The Kafka network subsystem is organized in a way that allows handling only one request per connection simultaneously. When the request is received, the connection is muted (which means, no further requests are selected by Selector). Only when the request is processed and the response is sent to the client, the channel is unmuted to let the following request it. This is fine for normal Kafka, where produce requests are normally quick. However, in Inkless normally we have up up to 250+ ms delay while the active file is filled, uploaded, and committed. This is the major bottleneck for single producer throughput. More details could be found here.

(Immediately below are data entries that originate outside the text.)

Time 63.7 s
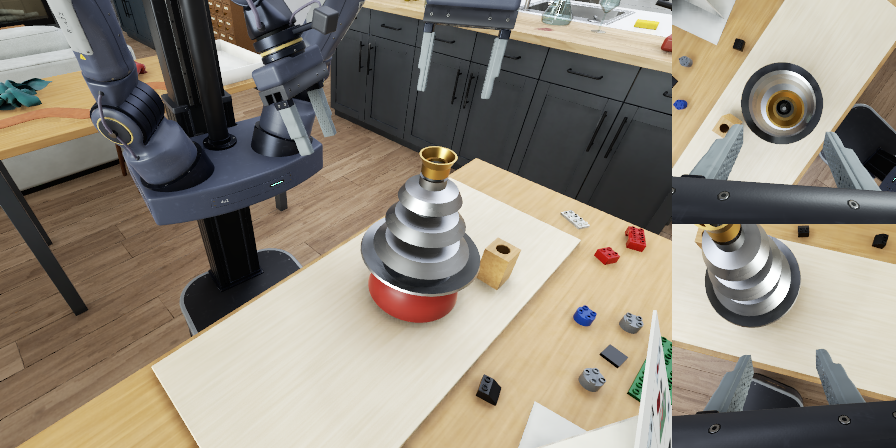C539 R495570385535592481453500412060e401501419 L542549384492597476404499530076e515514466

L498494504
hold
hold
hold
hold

This commit is a proof-of-concept solution to this problem. The core idea is "upgrading" the connection. When the first Inkless Produce request is handled, the connection is "upgraded". After this moment, it's not expecting to receive any other request type nor even non-Inkless produce. Upgraded Inkless connections are handled differently in several key ways:

They aren't muted when a request is received. This allows to accept requests in the pipelined fashion, hand them over to the InklessAppendInterceptor before the previous ones are handled and responded to. The Inkless produce machinery already has some queueing and support for parallel upload.
There's a response queue, InklessSendQueue. It enables serializing responses by correlation ID (otherwise, the client will fail) and sending them downstream to the connection only when the connection is ready to send them further to the client.
If an unexpected request comes, the connection fails.

TODO

The assumption that if there are produce requests in the connection, there will be only produce requests in the future seems correct for any sensibly implemented client. However, there's two exceptions to this: periodic metadata updates and telemetry sending. It seems, the Java client uses the same connection used for produce requests. A way to handle this must be found. Potentially, another unelegant hack will be needed. For example, there requests may be handled in parallel to Inkless produce.
Connection muting is a back pressure mechanism. Disabling it, we're opening the broker to all sorts of overload and QoS perils. A correct end-to-end back pressure mechanism must be implemented for Inkless produce.
Connection muting is also used for client quotas. This must also be taken into account.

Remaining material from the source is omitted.